HUNT: That they tell me the truth.

MORIARTY: Wow, yeah. I feel like mine is a verbose way of saying that. I want to steal yours.

HUNT: You can share mine.

MORIARTY: Authenticity is the prerequisite to any good trait, so I’m with you.

HUNT: I sort of feel like I can handle anything if I have the truth, which at this political moment, is slightly traumatizing. In every piece we do, we go into darkness and then we come out. Do you have any rituals you do before going in?

MORIARTY: Therapy.

HUNT: Right on, for sure. But that’s a lot of therapy. You go in and out of a lot of material.

MORIARTY: I know. Well, listen, it is a lot of therapy, and it’s also being in scenarios that are conducive to getting out of my own head and being with others. What happens with me is I’m very introverted and I get cyclical in my thinking. My favorite thing that I ever experienced, I went to Joshua Tree and was like, “Oh, all my issues have just shrunk.” So it’s being in nature, but also therapy. I’m definitely still learning and I’ve not nailed it. The dark days when I come home and my nervous system’s fried, that is a state that I tend to not be able to transcend to the degree that I would like to yet.

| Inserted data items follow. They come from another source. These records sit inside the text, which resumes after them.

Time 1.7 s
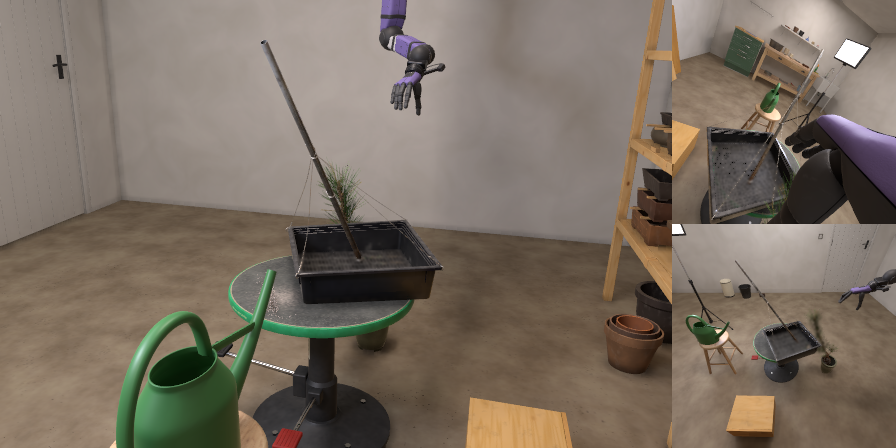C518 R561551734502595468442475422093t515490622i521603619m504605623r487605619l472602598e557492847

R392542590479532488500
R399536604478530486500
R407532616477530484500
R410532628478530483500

HUNT: I did one part where I had a ring on, the Irish Claddagh ring, and I would show up to work and the heart would be facing out. And then I got home and I flipped it. That’s such a small thing, but it’s as much about doing the ritual as it is about what it means.

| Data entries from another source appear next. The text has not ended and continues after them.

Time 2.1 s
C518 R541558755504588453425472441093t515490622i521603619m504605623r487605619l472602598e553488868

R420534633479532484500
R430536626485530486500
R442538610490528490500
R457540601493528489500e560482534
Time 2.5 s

MORIARTY: You do that for every job that you feel like has an energetic weight on you?

HUNT: I think so, yeah. Light a candle, blow it out, or turn around three times. There’s something to it, something that says I’m going in and then I’m coming out. What are you excited about as you wrap up your show? What do you want to make sure you do next year?

MORIARTY: Oh my gosh. Honestly, I think about this a lot right now, because I’m aware of something ending, which is so rare in general. I’ve been thinking more about what this role has forced me to do, which is to walk the talk. There are certain values that this role is aligned with that I share, and it’s made me have this weird ability to benefit from the character in my own personal life. But so often as actors, we’re conditioned to think about the next thing. That’s the place we live in. So I’m learning to decondition myself and be present in a way that I’ve never been before, and I think it’s only going to be magnified when we go back. I know it’s the final season. I’m excited to hopefully do things that I don’t know I’m going to be able to do. I love stunt work, I love feeling strong in that way. I love that cathartic moment where you get to punch something and you train for it and you get it right. But I can feel content right now and present. How often do you get that as an actor? I’m excited that I have the opportunity to feel these feelings, and I feel that every day, which I have never felt before. I’ve always felt this obsession with what’s next, like I’m reaching for the next rung on the ladder. I don’t need to feel that right now.

HUNT: So, being present…

MORIARTY: Being present. And it sounds like a trivial thing to be excited about, but it’s not. You know what it is? It’s a testament to my lack of ability to be present previously. That’s something I’m not taking for granted.

HUNT: That seems like a good place to end. Namaste.

MORIARTY: Namaste. I appreciate you.